A long hour passed, with the Flight Leader nervously watching his fuel gauge. If he had his wingtip fuel pods on, he wouldn’t have had to worry so much, but they had mounted the cloud filter pods there instead, and all he was carrying was radioactive fallout. He imagined it glowing softly within those collection pods at the tip of each wing, not really grasping what radiation truly was.
It wasn’t the first time his plane had flown a mission like this. There had been a whole series of tests before Ivy Mike lit up the skies over Eniwetok. The planes would fly through those mushrooms, much smaller than this one. Big Mike was the scariest thing he had ever seen in his life. Yet Meroney’s plane should have been towed into a pit, doused with kerosene and set on fire long ago. They would try to decontaminate it after every mission, washing down the wings and fuselage with “gunk” as they called it, but you couldn’t get at the insides of the engine. The air intake in the nose would suck in all that fallout as well, and it would be forever lodged within the long fuselage of the plane.
He was flying a radioactive fighter, but Meroney was a very skilled pilot, first learning his chops as a fighter pilot on a P-47. He got nine kills with that plane in Europe, before a lucky flak burst took down his fighter, and he spent the rest of the war as a P.O.W. in Germany.

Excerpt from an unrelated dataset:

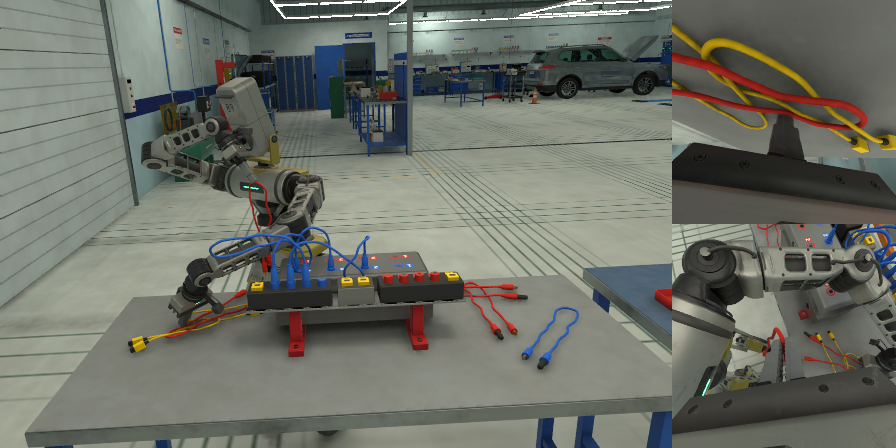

After the war he served as a Flight Instructor at Luke Field, happy to trade in his P-47 Thunderbolt for the new F-84 Thunderjet. In 1952, he mustered out to Kwajalein Atoll, and now he was out there looking at Ivy Mike. His fuel low, now it was time to head for the field at Eniwetok, but he would later learn that one of his mates, Jimmy Robinson, never made it safely back to Kwajalein. Captain Hagan barely made it himself, coming in dry and flying by the seat of his pants as he glided the plane to a rough landing.
But there was no sign of Robinson. One of the rescue helo pilots said he thought he saw a plane low over the water, its canopy off, as if the pilot was planning to eject. That would have been a hazardous adventure, shooting up out of that lead lined cockpit, wearing that lead vest and a pair of lead lined gloves to help protect him from all that radiation in the mushroom cloud. Hit the water with that vest on, and you would sink like a stone.
But Robinson was never seen again, nor was his plane. If they hit the water off Kwajalein, they did not do so in the year 1952, and no one ever knew where Jimmy ended up—not even Robinson himself…. As for those B-17 drones, they were never seen by anyone again either, at least not anyone there in 1952.
“Con—Radar, Contact! Right on top of us!” Lieutenant Ryoko Otani gave Harada a wide eyed look. “It came from out of nowhere!”
“The first thing that entered Harada’s mind was that it was a stealth fighter, but that was just reflex. There were no stealth aircraft flying the skies of 1943. Then he heard it, the drone of heavy engines, very low, a long distended hum. He ran out onto the weather deck and Fukada was spellbound with his field glasses.